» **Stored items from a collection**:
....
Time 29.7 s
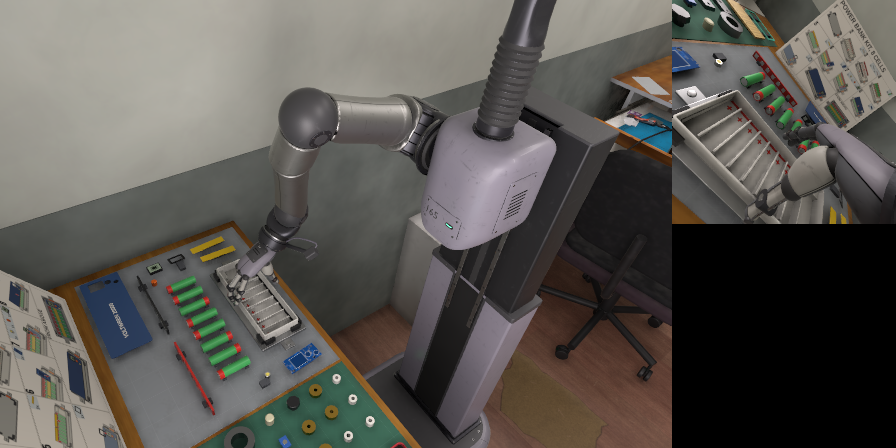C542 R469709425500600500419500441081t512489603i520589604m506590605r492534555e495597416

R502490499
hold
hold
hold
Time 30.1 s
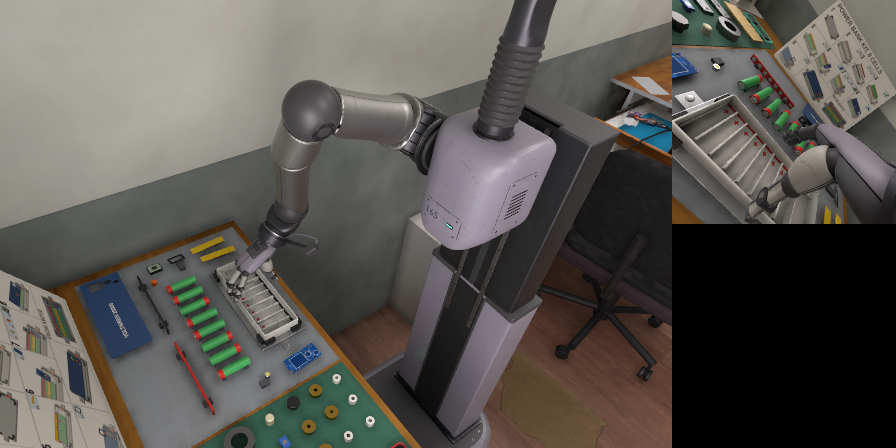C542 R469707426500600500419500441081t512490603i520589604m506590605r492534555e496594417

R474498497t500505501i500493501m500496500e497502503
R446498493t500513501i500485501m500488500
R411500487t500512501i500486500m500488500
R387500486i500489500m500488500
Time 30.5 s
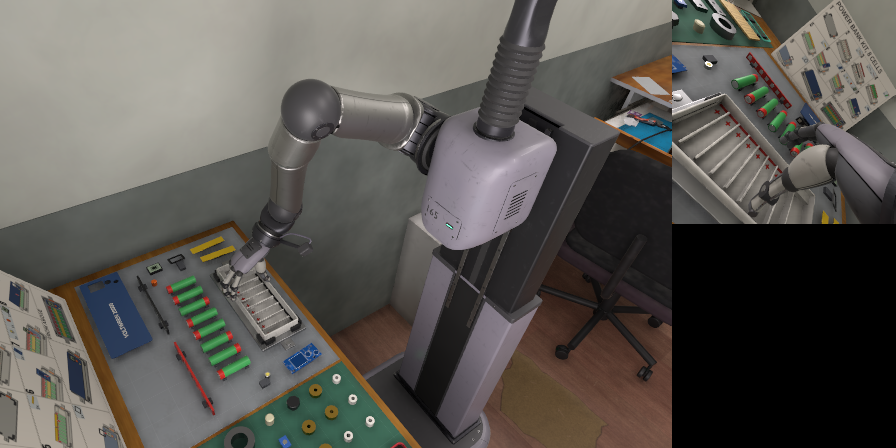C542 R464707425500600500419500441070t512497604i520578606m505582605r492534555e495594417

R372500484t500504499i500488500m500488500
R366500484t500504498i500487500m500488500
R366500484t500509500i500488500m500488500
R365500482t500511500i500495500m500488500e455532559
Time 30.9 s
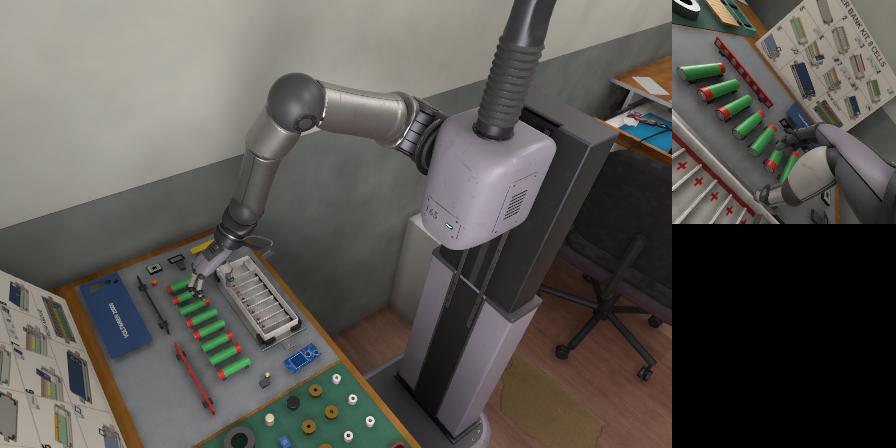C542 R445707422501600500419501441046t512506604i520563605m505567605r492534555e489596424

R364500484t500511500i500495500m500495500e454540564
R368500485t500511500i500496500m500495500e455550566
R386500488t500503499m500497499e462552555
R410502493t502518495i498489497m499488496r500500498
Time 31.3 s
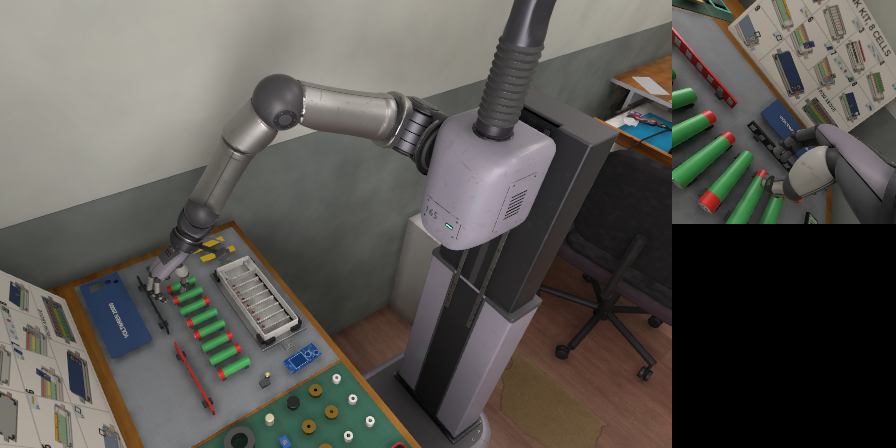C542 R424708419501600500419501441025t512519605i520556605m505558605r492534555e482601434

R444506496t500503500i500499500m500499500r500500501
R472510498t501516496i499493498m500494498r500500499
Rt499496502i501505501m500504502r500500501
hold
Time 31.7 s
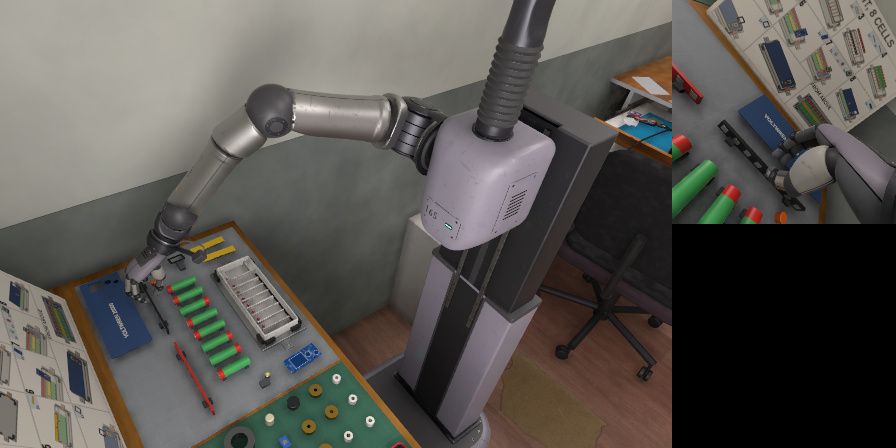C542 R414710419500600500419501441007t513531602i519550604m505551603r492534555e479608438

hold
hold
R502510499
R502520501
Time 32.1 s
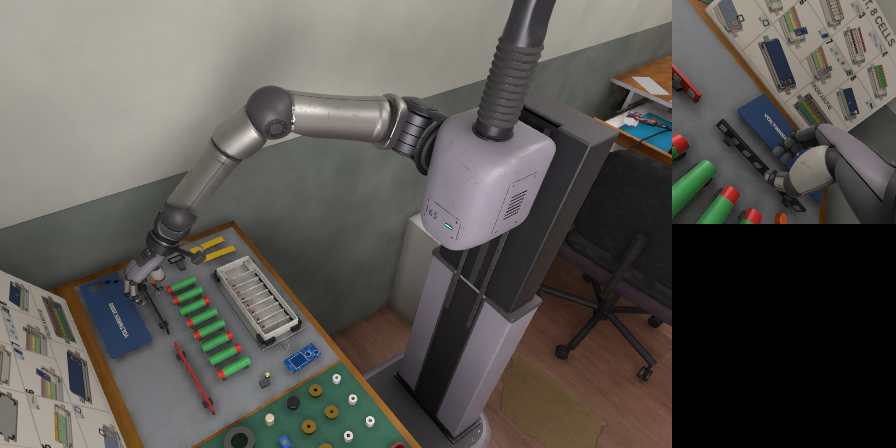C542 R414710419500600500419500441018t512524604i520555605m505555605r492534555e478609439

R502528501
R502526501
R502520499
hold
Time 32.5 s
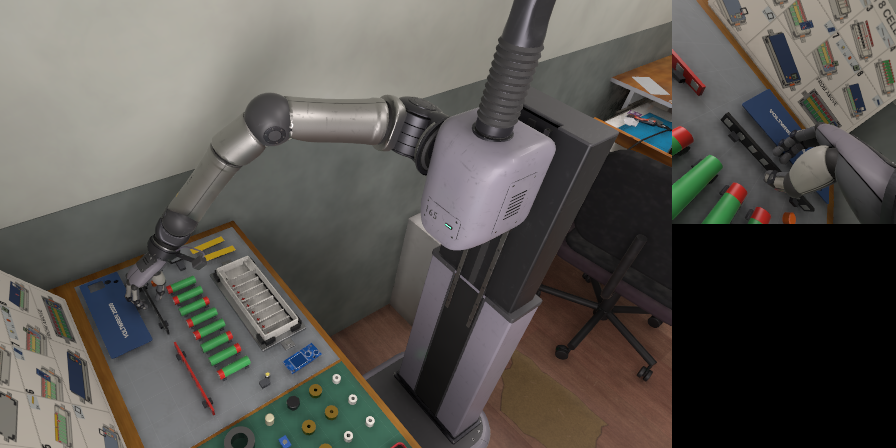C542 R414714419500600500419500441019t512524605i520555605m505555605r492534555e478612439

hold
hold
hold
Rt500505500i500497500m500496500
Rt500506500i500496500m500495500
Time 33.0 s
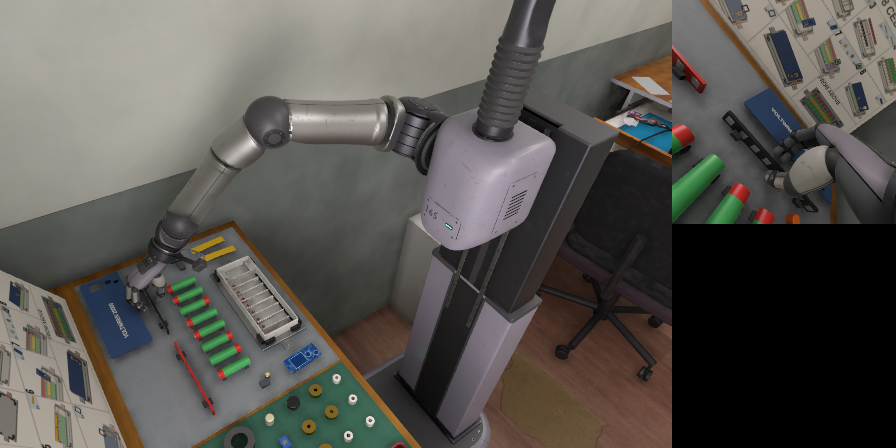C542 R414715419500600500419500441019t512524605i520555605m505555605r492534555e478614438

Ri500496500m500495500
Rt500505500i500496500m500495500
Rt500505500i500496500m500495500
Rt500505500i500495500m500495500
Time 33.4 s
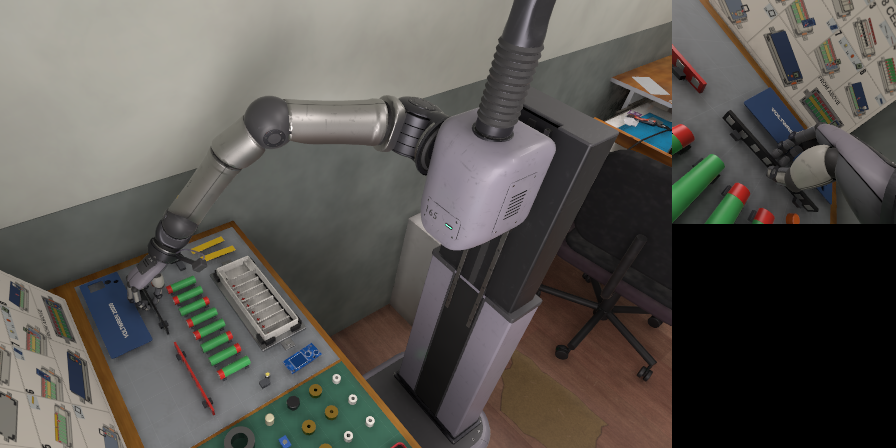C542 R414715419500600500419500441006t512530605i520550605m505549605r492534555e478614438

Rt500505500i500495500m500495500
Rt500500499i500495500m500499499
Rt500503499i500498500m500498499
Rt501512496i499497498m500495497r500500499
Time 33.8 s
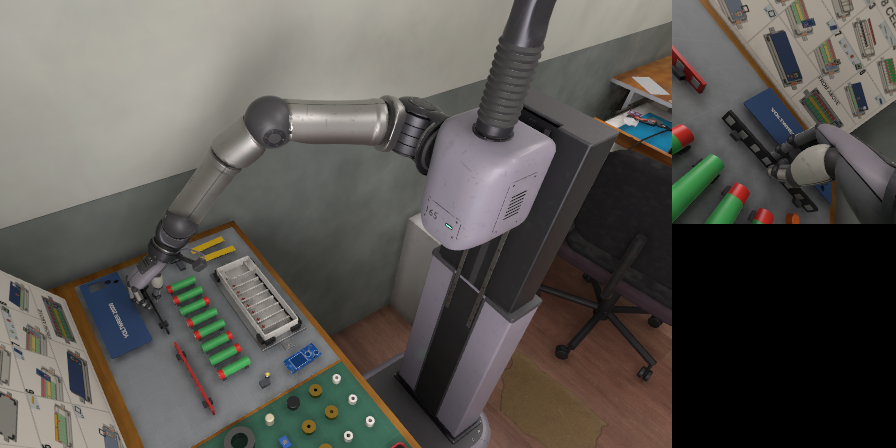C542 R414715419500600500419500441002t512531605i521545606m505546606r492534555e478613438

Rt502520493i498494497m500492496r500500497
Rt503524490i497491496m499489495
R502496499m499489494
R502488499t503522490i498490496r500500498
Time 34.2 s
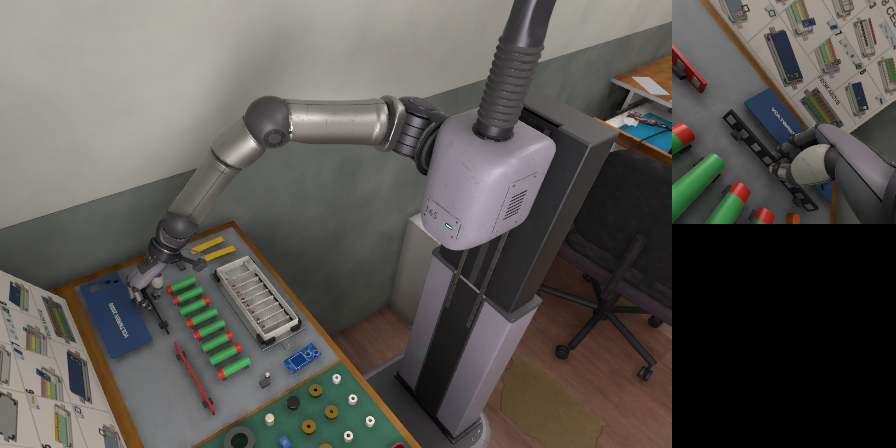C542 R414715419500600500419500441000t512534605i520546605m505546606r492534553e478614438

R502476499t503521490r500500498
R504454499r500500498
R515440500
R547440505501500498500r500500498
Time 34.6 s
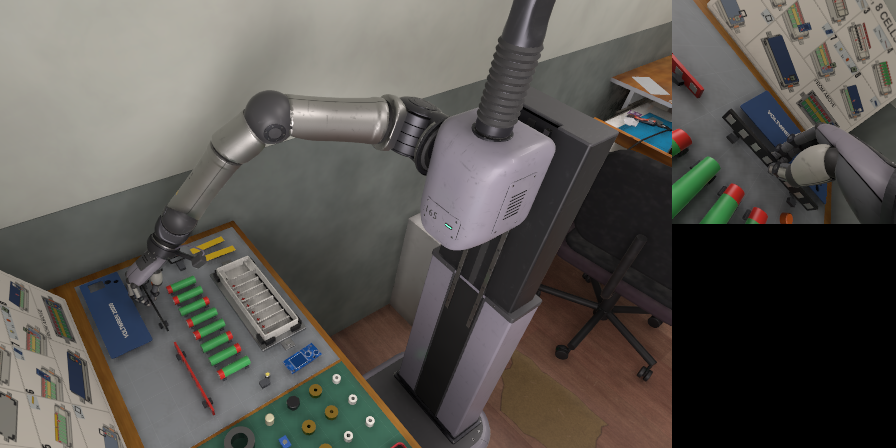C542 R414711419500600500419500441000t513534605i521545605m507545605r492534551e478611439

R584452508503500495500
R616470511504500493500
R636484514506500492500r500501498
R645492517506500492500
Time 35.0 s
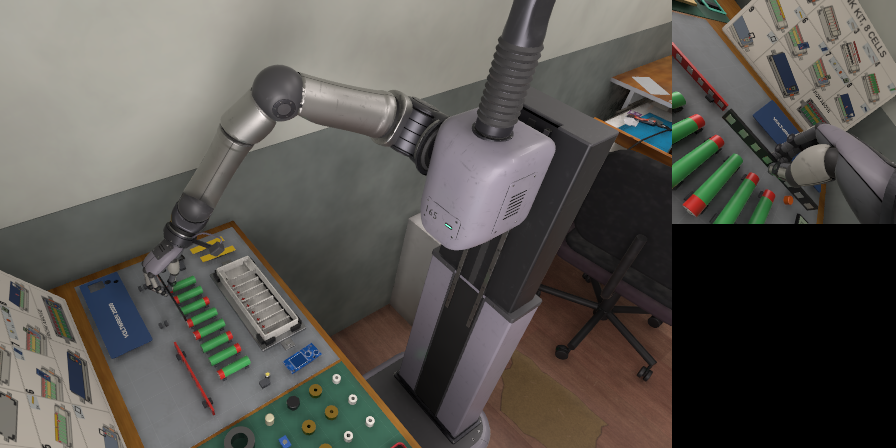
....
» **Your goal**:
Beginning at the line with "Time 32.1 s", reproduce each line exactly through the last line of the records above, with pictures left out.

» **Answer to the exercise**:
Time 32.1 s
C542 R414710419500600500419500441018t512524604i520555605m505555605r492534555e478609439

R502528501
R502526501
R502520499
hold
Time 32.5 s
C542 R414714419500600500419500441019t512524605i520555605m505555605r492534555e478612439

hold
hold
hold
Rt500505500i500497500m500496500
Rt500506500i500496500m500495500
Time 33.0 s
C542 R414715419500600500419500441019t512524605i520555605m505555605r492534555e478614438

Ri500496500m500495500
Rt500505500i500496500m500495500
Rt500505500i500496500m500495500
Rt500505500i500495500m500495500
Time 33.4 s
C542 R414715419500600500419500441006t512530605i520550605m505549605r492534555e478614438

Rt500505500i500495500m500495500
Rt500500499i500495500m500499499
Rt500503499i500498500m500498499
Rt501512496i499497498m500495497r500500499
Time 33.8 s
C542 R414715419500600500419500441002t512531605i521545606m505546606r492534555e478613438

Rt502520493i498494497m500492496r500500497
Rt503524490i497491496m499489495
R502496499m499489494
R502488499t503522490i498490496r500500498
Time 34.2 s
C542 R414715419500600500419500441000t512534605i520546605m505546606r492534553e478614438

R502476499t503521490r500500498
R504454499r500500498
R515440500
R547440505501500498500r500500498
Time 34.6 s
C542 R414711419500600500419500441000t513534605i521545605m507545605r492534551e478611439

R584452508503500495500
R616470511504500493500
R636484514506500492500r500501498
R645492517506500492500
Time 35.0 s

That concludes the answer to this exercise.